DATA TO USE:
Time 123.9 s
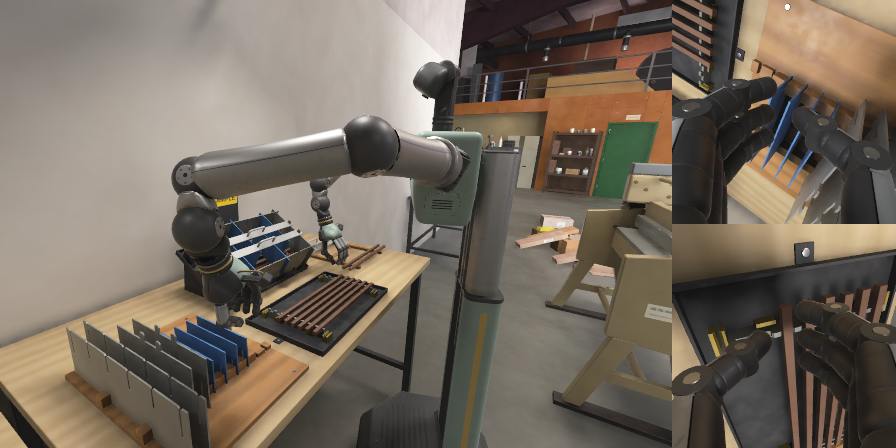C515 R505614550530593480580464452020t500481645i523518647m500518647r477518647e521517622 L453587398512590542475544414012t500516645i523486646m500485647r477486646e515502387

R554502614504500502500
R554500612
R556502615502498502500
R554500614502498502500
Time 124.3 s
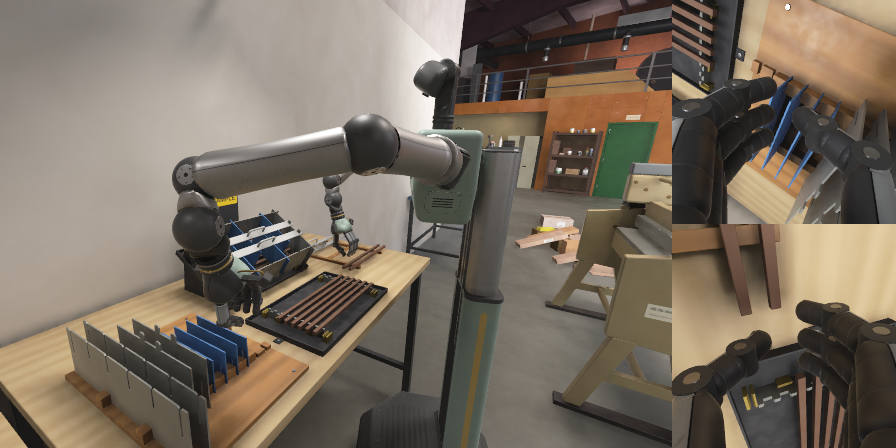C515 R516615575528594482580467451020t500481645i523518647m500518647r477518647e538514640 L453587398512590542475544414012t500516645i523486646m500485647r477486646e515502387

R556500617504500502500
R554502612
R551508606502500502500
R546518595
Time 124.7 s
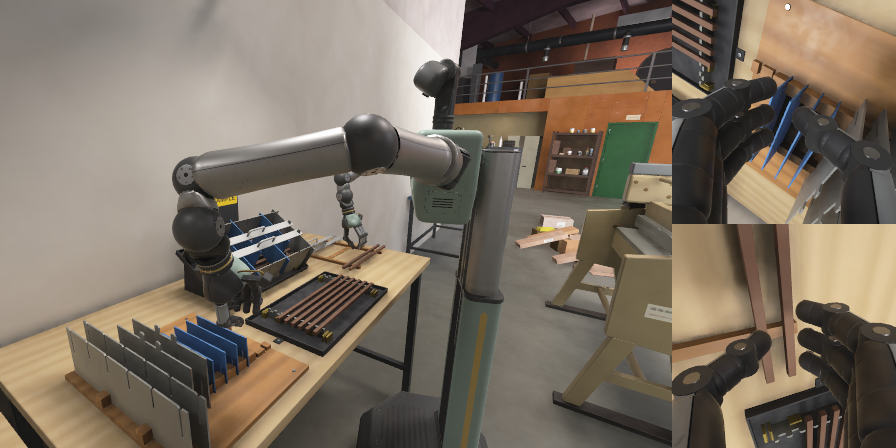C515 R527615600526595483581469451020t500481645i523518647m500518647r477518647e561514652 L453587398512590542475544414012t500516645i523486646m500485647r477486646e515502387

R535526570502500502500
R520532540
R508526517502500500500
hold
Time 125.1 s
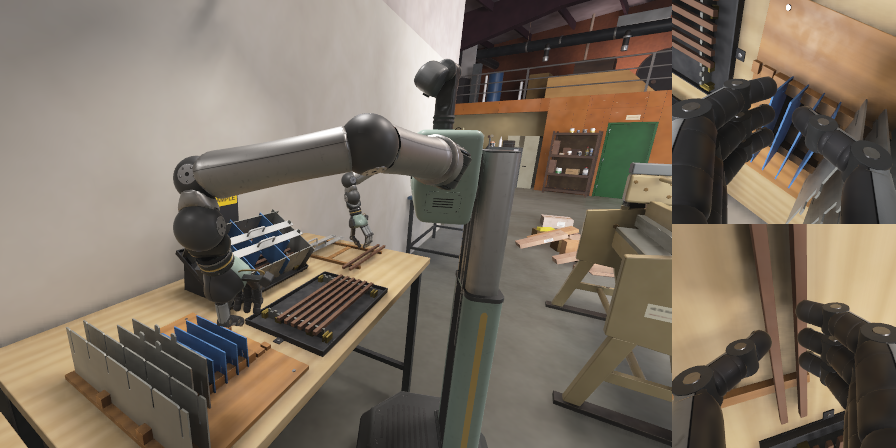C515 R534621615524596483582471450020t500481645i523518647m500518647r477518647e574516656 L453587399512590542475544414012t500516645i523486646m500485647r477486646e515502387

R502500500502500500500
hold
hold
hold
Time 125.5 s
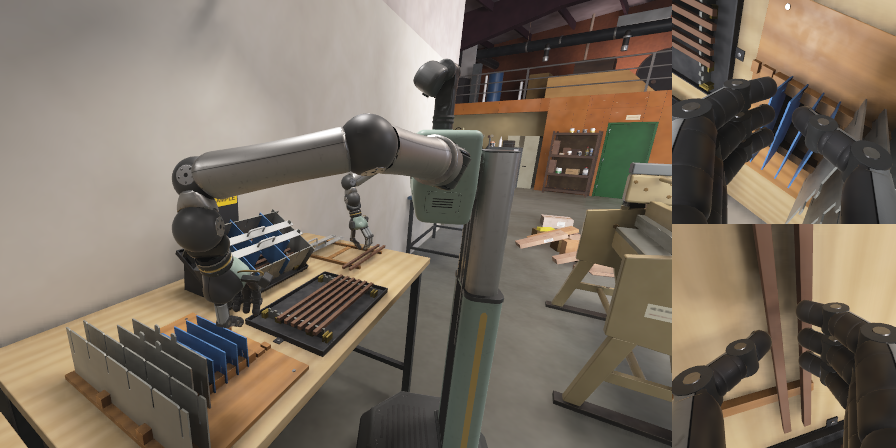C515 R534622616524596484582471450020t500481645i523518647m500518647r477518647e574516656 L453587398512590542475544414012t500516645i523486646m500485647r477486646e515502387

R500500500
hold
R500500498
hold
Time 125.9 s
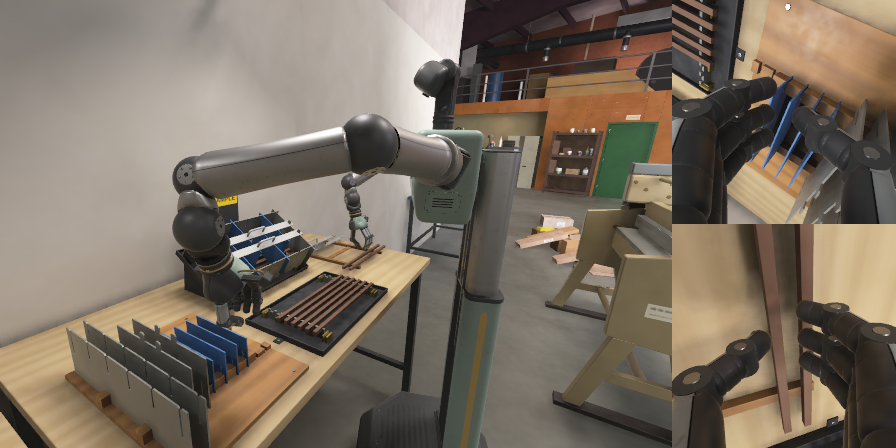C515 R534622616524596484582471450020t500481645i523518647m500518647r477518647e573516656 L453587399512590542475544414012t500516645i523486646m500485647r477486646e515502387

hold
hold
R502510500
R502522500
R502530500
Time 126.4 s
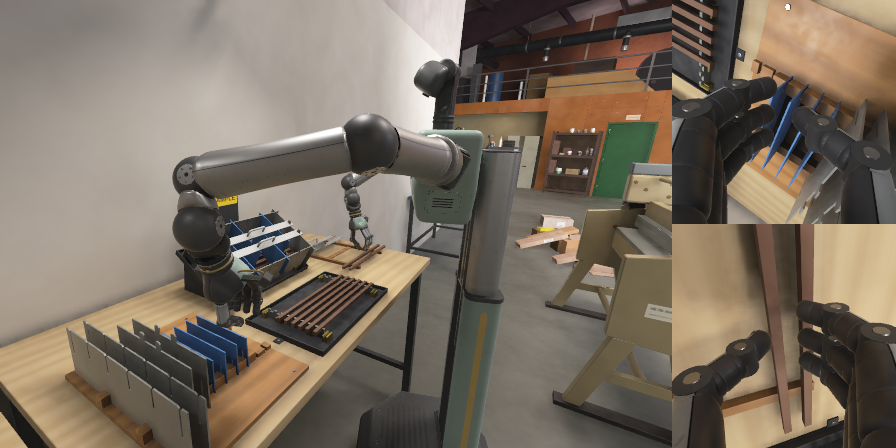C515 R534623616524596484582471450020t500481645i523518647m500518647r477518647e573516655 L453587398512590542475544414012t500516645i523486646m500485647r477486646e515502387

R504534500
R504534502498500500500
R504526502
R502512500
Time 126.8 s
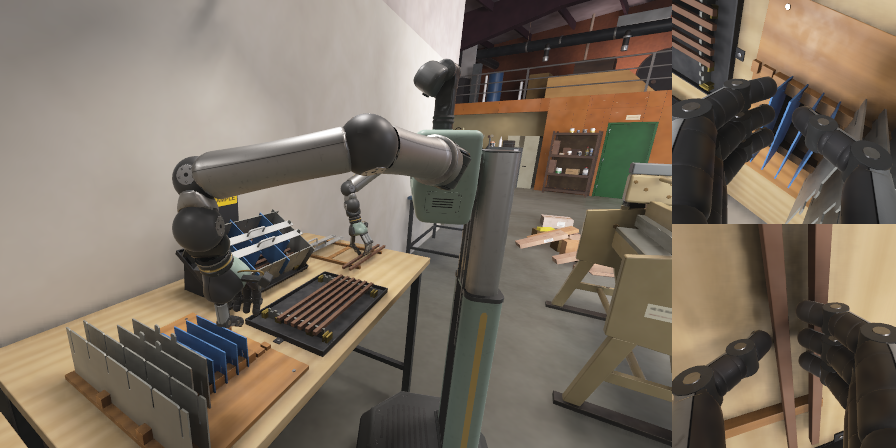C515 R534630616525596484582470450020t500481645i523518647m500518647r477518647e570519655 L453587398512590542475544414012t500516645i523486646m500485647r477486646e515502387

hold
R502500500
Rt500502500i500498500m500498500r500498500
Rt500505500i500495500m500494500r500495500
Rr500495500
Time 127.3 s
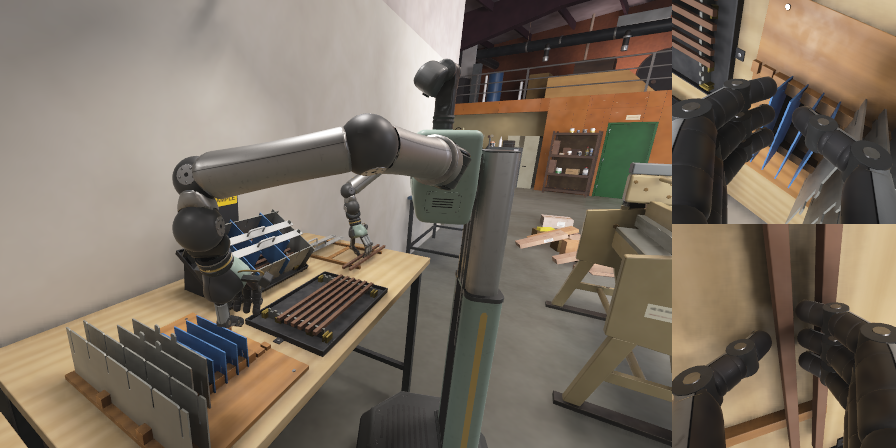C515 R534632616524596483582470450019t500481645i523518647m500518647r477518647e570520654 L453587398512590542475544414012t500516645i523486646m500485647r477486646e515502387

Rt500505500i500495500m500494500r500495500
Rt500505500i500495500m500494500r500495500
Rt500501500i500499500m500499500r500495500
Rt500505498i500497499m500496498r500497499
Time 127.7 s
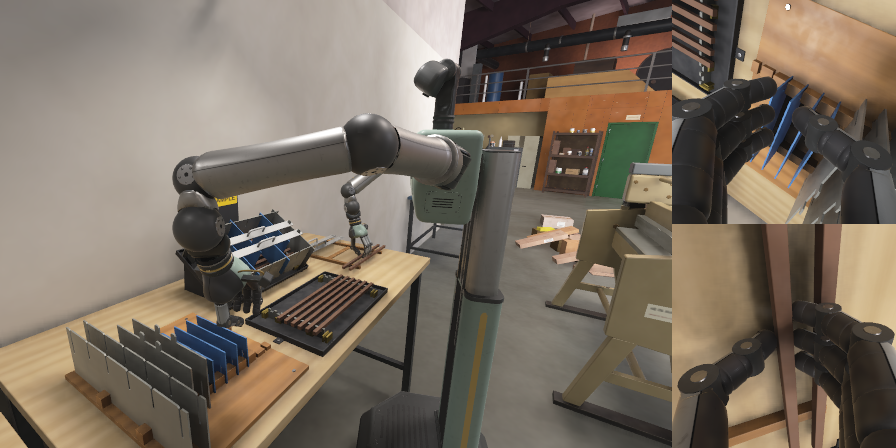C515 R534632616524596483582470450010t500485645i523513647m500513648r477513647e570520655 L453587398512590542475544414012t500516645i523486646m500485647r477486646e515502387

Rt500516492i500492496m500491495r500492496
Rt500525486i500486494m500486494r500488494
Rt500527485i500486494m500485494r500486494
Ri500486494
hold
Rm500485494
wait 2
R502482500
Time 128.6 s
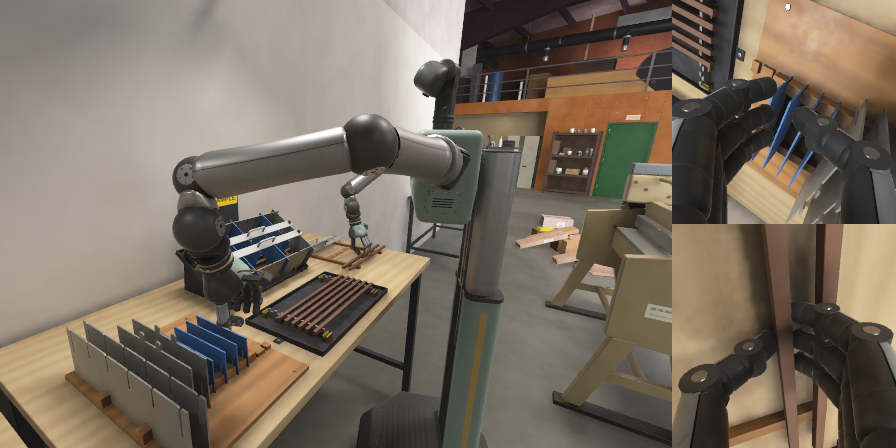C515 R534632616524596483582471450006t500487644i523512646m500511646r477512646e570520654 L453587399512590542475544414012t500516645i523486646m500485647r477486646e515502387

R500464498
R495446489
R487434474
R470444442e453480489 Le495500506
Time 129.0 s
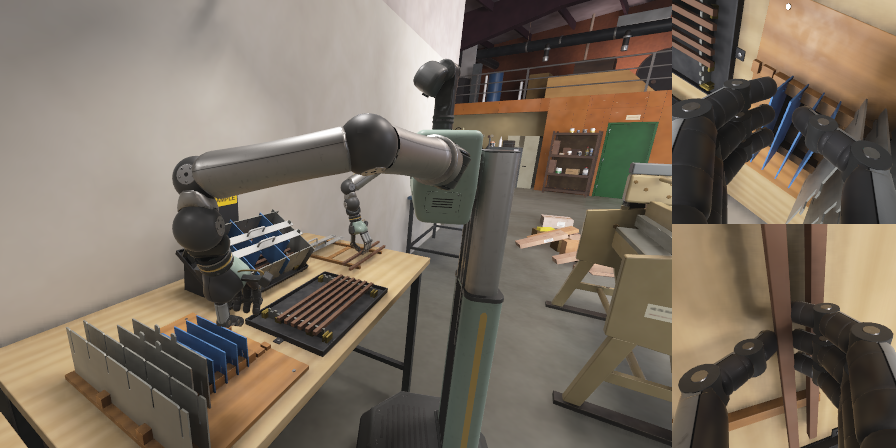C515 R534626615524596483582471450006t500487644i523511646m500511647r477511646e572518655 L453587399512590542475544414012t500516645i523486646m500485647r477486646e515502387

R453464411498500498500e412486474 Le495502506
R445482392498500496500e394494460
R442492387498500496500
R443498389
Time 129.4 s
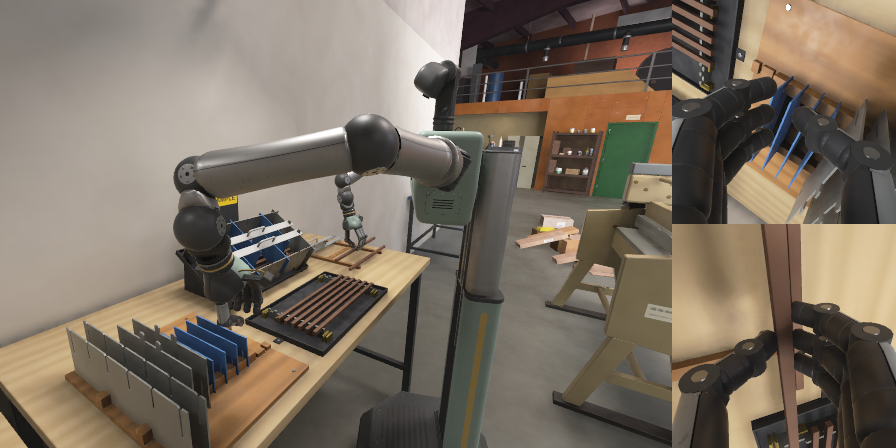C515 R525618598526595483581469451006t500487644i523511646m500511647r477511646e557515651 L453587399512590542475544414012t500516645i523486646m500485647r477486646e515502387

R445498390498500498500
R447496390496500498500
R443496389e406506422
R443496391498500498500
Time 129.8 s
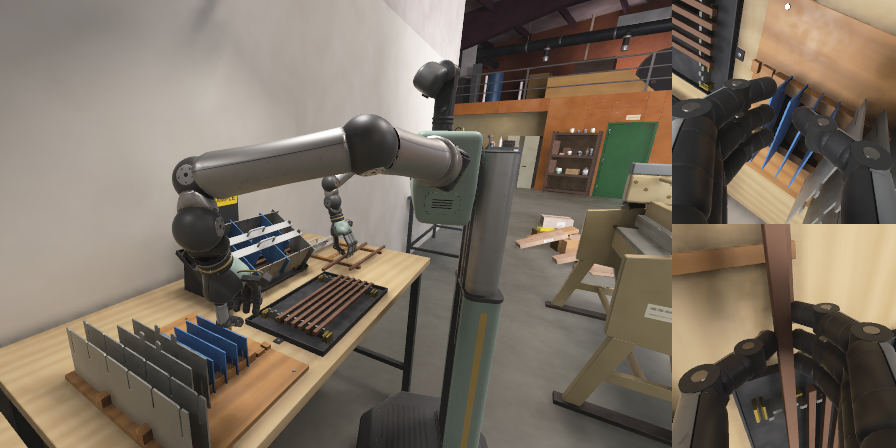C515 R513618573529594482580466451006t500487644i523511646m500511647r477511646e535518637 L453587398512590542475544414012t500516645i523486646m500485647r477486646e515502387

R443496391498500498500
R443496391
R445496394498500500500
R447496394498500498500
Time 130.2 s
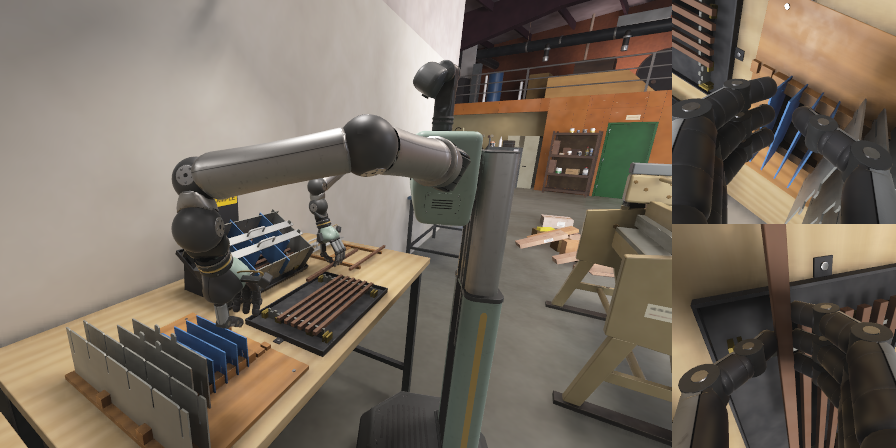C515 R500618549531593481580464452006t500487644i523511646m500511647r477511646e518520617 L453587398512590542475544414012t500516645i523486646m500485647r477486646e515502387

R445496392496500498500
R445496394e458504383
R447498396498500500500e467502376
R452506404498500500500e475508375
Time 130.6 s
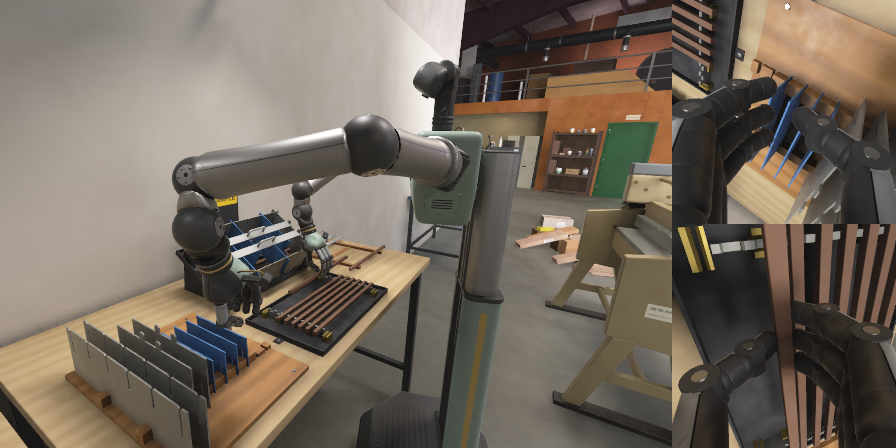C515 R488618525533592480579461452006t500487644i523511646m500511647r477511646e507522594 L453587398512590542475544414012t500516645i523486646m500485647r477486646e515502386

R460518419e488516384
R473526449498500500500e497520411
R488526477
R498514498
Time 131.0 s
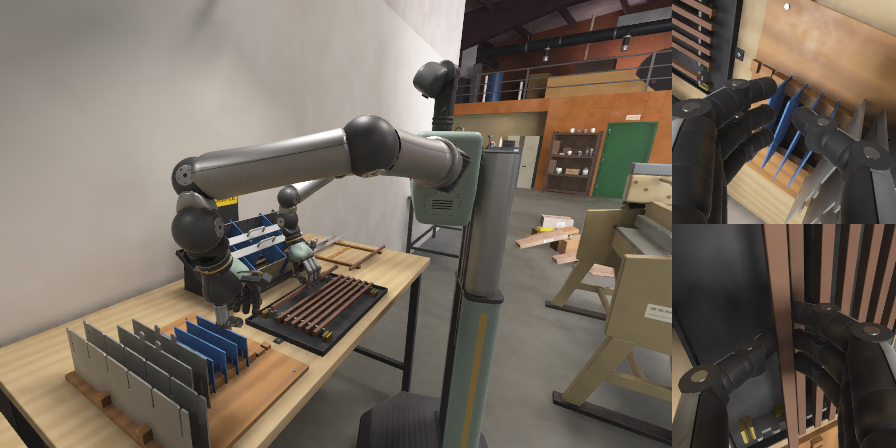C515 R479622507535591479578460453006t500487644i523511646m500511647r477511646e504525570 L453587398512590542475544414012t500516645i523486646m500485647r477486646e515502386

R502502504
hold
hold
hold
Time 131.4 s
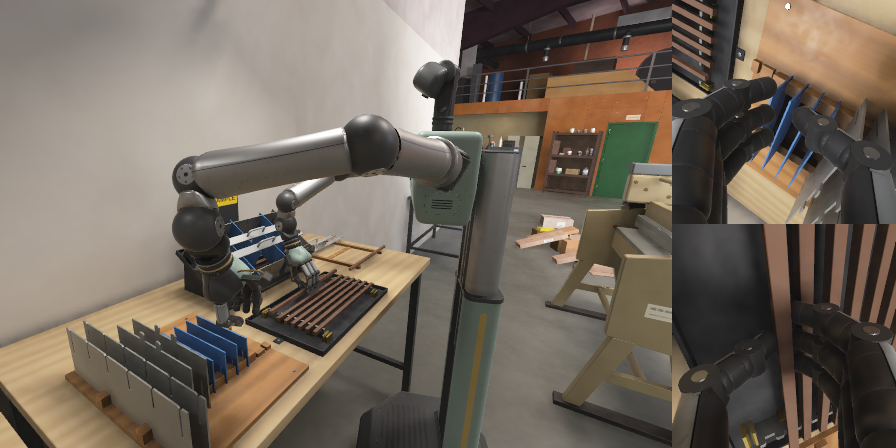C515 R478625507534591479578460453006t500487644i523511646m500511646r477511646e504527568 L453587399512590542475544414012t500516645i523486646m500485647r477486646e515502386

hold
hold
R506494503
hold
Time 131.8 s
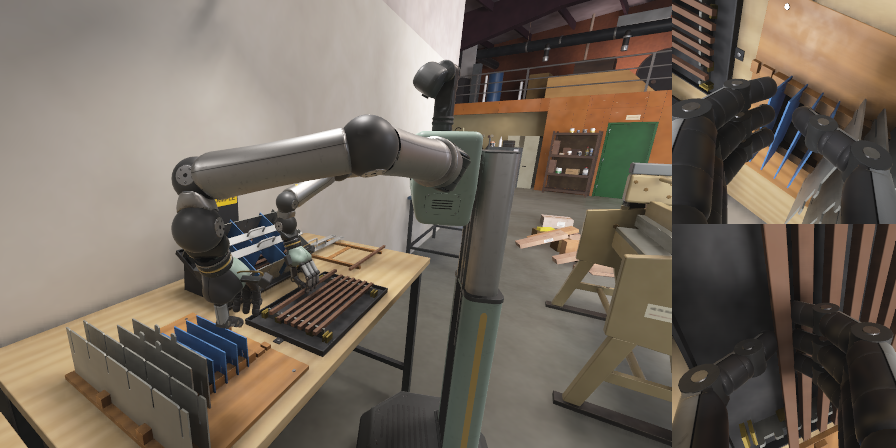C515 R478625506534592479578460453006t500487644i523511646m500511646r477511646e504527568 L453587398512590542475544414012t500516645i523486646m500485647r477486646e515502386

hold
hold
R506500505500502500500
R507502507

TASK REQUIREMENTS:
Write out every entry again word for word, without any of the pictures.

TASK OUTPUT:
Time 123.9 s
C515 R505614550530593480580464452020t500481645i523518647m500518647r477518647e521517622 L453587398512590542475544414012t500516645i523486646m500485647r477486646e515502387

R554502614504500502500
R554500612
R556502615502498502500
R554500614502498502500
Time 124.3 s
C515 R516615575528594482580467451020t500481645i523518647m500518647r477518647e538514640 L453587398512590542475544414012t500516645i523486646m500485647r477486646e515502387

R556500617504500502500
R554502612
R551508606502500502500
R546518595
Time 124.7 s
C515 R527615600526595483581469451020t500481645i523518647m500518647r477518647e561514652 L453587398512590542475544414012t500516645i523486646m500485647r477486646e515502387

R535526570502500502500
R520532540
R508526517502500500500
hold
Time 125.1 s
C515 R534621615524596483582471450020t500481645i523518647m500518647r477518647e574516656 L453587399512590542475544414012t500516645i523486646m500485647r477486646e515502387

R502500500502500500500
hold
hold
hold
Time 125.5 s
C515 R534622616524596484582471450020t500481645i523518647m500518647r477518647e574516656 L453587398512590542475544414012t500516645i523486646m500485647r477486646e515502387

R500500500
hold
R500500498
hold
Time 125.9 s
C515 R534622616524596484582471450020t500481645i523518647m500518647r477518647e573516656 L453587399512590542475544414012t500516645i523486646m500485647r477486646e515502387

hold
hold
R502510500
R502522500
R502530500
Time 126.4 s
C515 R534623616524596484582471450020t500481645i523518647m500518647r477518647e573516655 L453587398512590542475544414012t500516645i523486646m500485647r477486646e515502387

R504534500
R504534502498500500500
R504526502
R502512500
Time 126.8 s
C515 R534630616525596484582470450020t500481645i523518647m500518647r477518647e570519655 L453587398512590542475544414012t500516645i523486646m500485647r477486646e515502387

hold
R502500500
Rt500502500i500498500m500498500r500498500
Rt500505500i500495500m500494500r500495500
Rr500495500
Time 127.3 s
C515 R534632616524596483582470450019t500481645i523518647m500518647r477518647e570520654 L453587398512590542475544414012t500516645i523486646m500485647r477486646e515502387

Rt500505500i500495500m500494500r500495500
Rt500505500i500495500m500494500r500495500
Rt500501500i500499500m500499500r500495500
Rt500505498i500497499m500496498r500497499
Time 127.7 s
C515 R534632616524596483582470450010t500485645i523513647m500513648r477513647e570520655 L453587398512590542475544414012t500516645i523486646m500485647r477486646e515502387

Rt500516492i500492496m500491495r500492496
Rt500525486i500486494m500486494r500488494
Rt500527485i500486494m500485494r500486494
Ri500486494
hold
Rm500485494
wait 2
R502482500
Time 128.6 s
C515 R534632616524596483582471450006t500487644i523512646m500511646r477512646e570520654 L453587399512590542475544414012t500516645i523486646m500485647r477486646e515502387

R500464498
R495446489
R487434474
R470444442e453480489 Le495500506
Time 129.0 s
C515 R534626615524596483582471450006t500487644i523511646m500511647r477511646e572518655 L453587399512590542475544414012t500516645i523486646m500485647r477486646e515502387

R453464411498500498500e412486474 Le495502506
R445482392498500496500e394494460
R442492387498500496500
R443498389
Time 129.4 s
C515 R525618598526595483581469451006t500487644i523511646m500511647r477511646e557515651 L453587399512590542475544414012t500516645i523486646m500485647r477486646e515502387

R445498390498500498500
R447496390496500498500
R443496389e406506422
R443496391498500498500
Time 129.8 s
C515 R513618573529594482580466451006t500487644i523511646m500511647r477511646e535518637 L453587398512590542475544414012t500516645i523486646m500485647r477486646e515502387

R443496391498500498500
R443496391
R445496394498500500500
R447496394498500498500
Time 130.2 s
C515 R500618549531593481580464452006t500487644i523511646m500511647r477511646e518520617 L453587398512590542475544414012t500516645i523486646m500485647r477486646e515502387

R445496392496500498500
R445496394e458504383
R447498396498500500500e467502376
R452506404498500500500e475508375
Time 130.6 s
C515 R488618525533592480579461452006t500487644i523511646m500511647r477511646e507522594 L453587398512590542475544414012t500516645i523486646m500485647r477486646e515502386

R460518419e488516384
R473526449498500500500e497520411
R488526477
R498514498
Time 131.0 s
C515 R479622507535591479578460453006t500487644i523511646m500511647r477511646e504525570 L453587398512590542475544414012t500516645i523486646m500485647r477486646e515502386

R502502504
hold
hold
hold
Time 131.4 s
C515 R478625507534591479578460453006t500487644i523511646m500511646r477511646e504527568 L453587399512590542475544414012t500516645i523486646m500485647r477486646e515502386

hold
hold
R506494503
hold
Time 131.8 s
C515 R478625506534592479578460453006t500487644i523511646m500511646r477511646e504527568 L453587398512590542475544414012t500516645i523486646m500485647r477486646e515502386

hold
hold
R506500505500502500500
R507502507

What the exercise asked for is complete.